Earlier today, CMS released data revealing financial ties between physicians and other sectors of the healthcare industry. This August—December 2013 data is now available to the public on CMS’ website and includes 4.4 million transactions amounting to $3.5 billion in payments, involving 546,000 doctors and 1,360 teaching hospitals. The payments disclosed on the website include: consulting fees, speaking fees, research payments, gifts, meals, entertainment, travel, educational items, royalties, honoraria, and charitable contributions.
The release of this data was mandated by the Physician Payment Sunshine Act, part of the Patient Protection and Affordable Care Act, which aims to improve transparency of financial relationships and expose conflicts of interest between physicians and the health care industry. Rules were promulgated requiring manufacturers to disclose certain payments and items of value given to physicians and teaching hospitals.
Starting August 1, 2013, drug and device manufacturers have been required to track all of the following: any “transfer of value” of $10 or more to physicians; transfers of value under $10 that add up to more than $100 a year; and physicians’ ownership stakes in drug and device companies. Once reported to CMS, physicians have the opportunity to review and challenge these disclosures.

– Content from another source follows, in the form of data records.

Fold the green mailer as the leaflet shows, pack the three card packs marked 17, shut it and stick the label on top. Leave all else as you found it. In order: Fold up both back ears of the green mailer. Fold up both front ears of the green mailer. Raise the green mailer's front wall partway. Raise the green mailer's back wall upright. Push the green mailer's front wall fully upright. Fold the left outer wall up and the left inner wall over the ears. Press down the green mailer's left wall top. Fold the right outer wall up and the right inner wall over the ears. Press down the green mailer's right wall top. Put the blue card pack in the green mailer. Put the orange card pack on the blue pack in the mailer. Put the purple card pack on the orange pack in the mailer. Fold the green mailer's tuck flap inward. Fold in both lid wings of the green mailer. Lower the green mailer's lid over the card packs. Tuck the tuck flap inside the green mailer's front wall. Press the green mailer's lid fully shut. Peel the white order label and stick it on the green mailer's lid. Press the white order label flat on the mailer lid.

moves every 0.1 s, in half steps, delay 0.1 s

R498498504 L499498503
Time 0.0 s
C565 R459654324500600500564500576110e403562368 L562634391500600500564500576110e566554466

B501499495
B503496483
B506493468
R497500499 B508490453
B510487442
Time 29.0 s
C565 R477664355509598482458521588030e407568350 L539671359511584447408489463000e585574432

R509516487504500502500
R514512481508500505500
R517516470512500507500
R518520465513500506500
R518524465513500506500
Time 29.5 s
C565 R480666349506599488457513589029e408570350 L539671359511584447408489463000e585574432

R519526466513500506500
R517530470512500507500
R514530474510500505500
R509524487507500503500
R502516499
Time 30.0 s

Industry and physician groups have criticized this first data release, stating that it raises more questions than answers. Before the data was released, life science trade associations sent a letter to CMS Administrator Marilyn Tavenner expressing concern that the data will be misleading since the public will not understand the context of payments. In August, the American Medical Association requested a delay in the release, stating that physicians were not provided adequate time to confirm the accuracy of the reported payments. CMS ultimately decided to withhold about one-third of reported payments due to suspected inaccuracies.

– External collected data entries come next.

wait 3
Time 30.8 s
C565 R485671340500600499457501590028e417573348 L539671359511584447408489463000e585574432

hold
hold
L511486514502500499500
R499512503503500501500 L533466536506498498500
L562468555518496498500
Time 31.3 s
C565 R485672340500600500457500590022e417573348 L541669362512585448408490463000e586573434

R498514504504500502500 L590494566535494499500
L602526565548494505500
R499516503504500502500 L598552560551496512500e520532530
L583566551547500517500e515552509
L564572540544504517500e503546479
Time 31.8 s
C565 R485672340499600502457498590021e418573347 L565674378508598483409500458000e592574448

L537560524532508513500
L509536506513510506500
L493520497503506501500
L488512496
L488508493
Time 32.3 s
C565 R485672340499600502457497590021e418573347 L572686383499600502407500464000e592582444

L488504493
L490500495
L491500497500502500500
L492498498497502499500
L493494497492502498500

The press has also been critical of CMS’ data. Although the goal of the release is increased transparency, the website is not user-friendly. The Wall Street Journal summarizes the problems: there is no search box; there are multiple databases; there are no bottom-line numbers; the chart has numerous columns, making it difficult to peruse. In spite of these shortcomings, various news outlets and organizations, including Policy & Medicine, have analyzed and aggregated the data for the public.
The next release of data covering the 2014 calendar year will occur in the summer of 2015. In the meantime, we will be watching to see if this new transparency leads to any changes in the relationships between physicians and drug and device manufacturers.